Share your dilemmas and get honest opinions from other Mumsnetters.

to think my 9 year old is an entitled twat

249 replies

blehh · 27/07/2018 15:21

I grew up in poverty. Parents sharing a tin of beans for dinner, sharing a bedroom with my brother in a flat so small it can't even legally be let as a dwelling any more. We never had holidays, spent summer at 20p church hall clubs, and clothes were from charity shops. As an adult I have been through some hard times, literal starvation for days.

I have a 9 year old daughter. She won't remember but we have queued at food banks and soup kitchens together. I have missed meals so she could eat. We had a hard few years for a while.
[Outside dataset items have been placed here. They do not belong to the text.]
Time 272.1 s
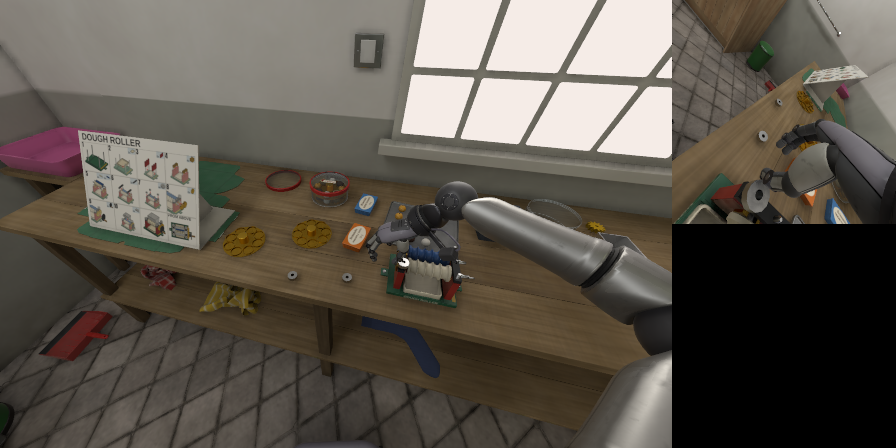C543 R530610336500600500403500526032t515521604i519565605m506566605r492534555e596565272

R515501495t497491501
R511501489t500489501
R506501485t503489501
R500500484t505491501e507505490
Now I have a great job and earn well, and I have tried very hard not to spoil her. It's tempting sometimes, because I can if I want to. She gets the occasional comic, we have McDonalds once a month or so, new clothes when required but half of them from charity shops. We give back to charity shops, always stop at homeless people and buy them a sandwich, and have nice days out. I didn't get her a tablet computer until a couple of months ago. We still eat the value range foods because I am cautious.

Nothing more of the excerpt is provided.